Perlindungan silang yang buruk antara subtipe 16 HA yang berbeda.
Kurangnya perlindungan penuh terhadap kematian dan penyebaran virus.
Perlindungan penuh membutuhkan protein HA dan NA. Kurangnya strategi
DIVA yang mapan. Kemungkinan pembuatan varian dan virus reassortant.

Vaksin DNA dalam kedokteran hewan. Banyak digunakan pada hewan


praklinis dan uji coba klinis di manusia melawan HIV, malaria, TB, influenza,
HBV & CMV dan juga sebagai imunoterapi melawan kanker.
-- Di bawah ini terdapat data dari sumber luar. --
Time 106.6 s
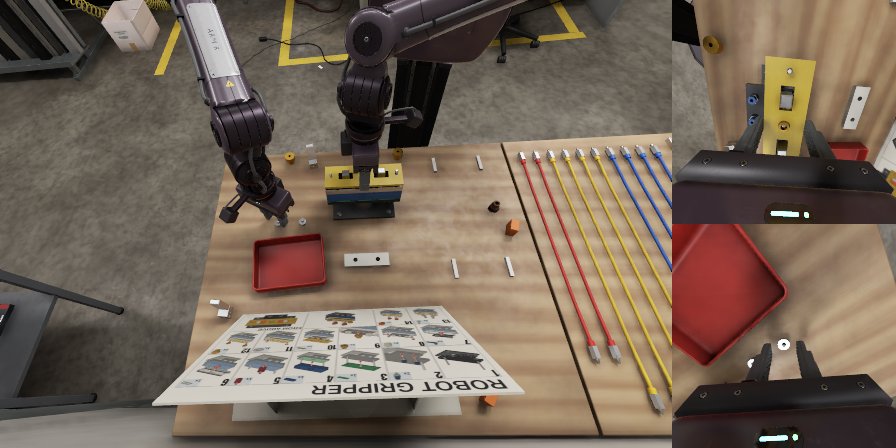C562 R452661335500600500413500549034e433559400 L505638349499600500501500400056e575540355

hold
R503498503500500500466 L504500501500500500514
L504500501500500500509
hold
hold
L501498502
Hanya 4 vaksin
DNA yang telah disetujui untuk kedokteran hewan digunakan, melawan virus
West Nile (kuda), menular nekrosis haematopoietic (salmon), melanoma
(anjing) dan GHRH (babi). Upaya gencar telah dilakukan untuk beberapa ekor
unggas penyakit, AIV, IBV, NDV, MDV dan IBDV. Tidak ada vaksin DNA
yang dilisensikan pada unggas.

Keterbatasan vaksin DNA. Pendekatan yang menarik, tetapi memiliki


keterbatasan. Tanggapan yang buruk dan / atau tidak konsisten. Tidak praktis,
sulit diadopsi untuk vaksinasi massal. Kekhawatiran tentang integrasi. Vaksin
unggas diperlukan dalam skala besar dosis, karenanya, vaksin harus hemat
biayadan mudah dikelola

DNA Rekombinan Lisan Vaksin untuk Unggas. Kelahiran diperantarai


Salmonella yang dilemahkan dari vaksin DNA H5. Nanopartikel perak
sintesis hijau mengandung vaksin H5 AIV DNA.

Vaksin dalam penyakit Viral Unggas

a. Avian Influensa. Perlu mengintegrasikan penggunaan vaksin dan


diagnosis dalam manajemen dan biosekuriti tanah pertanian. Vaksin yang
mengenali antigen universal (epitop) kehadiran itu pada berbagai jenis
AIV. Alat diagnostik yang sensitif untuk cepat di tempat deteksi dan
mampu membedakan terinfeksi dan unggas yang divaksinasi (DIVA).
b. Tantangan dalam mengontrol IB. Tropisme jaringan luas, bereplikasi
dalam sel epitel saluran pernapasan, ginjal dan / atau reproduksi.
Kekebalan yang diinduksi oleh vaksin adalah kebutuhan jangka pendek
vaksinasi ulang ganda. Persistensi virus dan pelepasan jangka panjang.
Vaksin berkontribusi pada munculnya strain varian dan mungkin
mengalami pengembalian ke strain virulen.
c. Tantangan dalam mengontrol MD. Meningkatkan virulen MDV yang
bisa pecah imunitas yang diinduksi oleh vaksin. Diagnosis dini MD
berdasarkan tanda klinis dan lesi (bentuk MD akut, okular dan kulit).
Identifikasi dan diferensiasi bidang virulen strain dari strain vaksin
serotipe I dilemahkan.

KESIMPULAN

Pengidentifikasian suatu mikroorganisme bakteri dapat dilakukan metode


modern atau molecular diagnosis. Metode yang paling umum digunakan adalah
metode Polymerase Chain Reaction (PCR), Pulsed Field Gel Electrophoresis (PFGE)
dan Multilocus Sequencing Typing (MST).

Virus merupakan organisme yang bersifat patogen dan hanya bisa


berkembang di sel hidup. Diagnose atau identifikasi virus dapat dilakukan dengan
diagnose molekuler dan diagnose berbasis serologi. Virus dilemahkan menjadi vaksin
dengan tujuan mencegah infeksi penyait virus. Dalam kedokteran hewan ckasin
digunakan untuk mengontrol penyakit viral hewan diantaranya Avian Influenza,
Infectious Bronchitis dan Marek desease.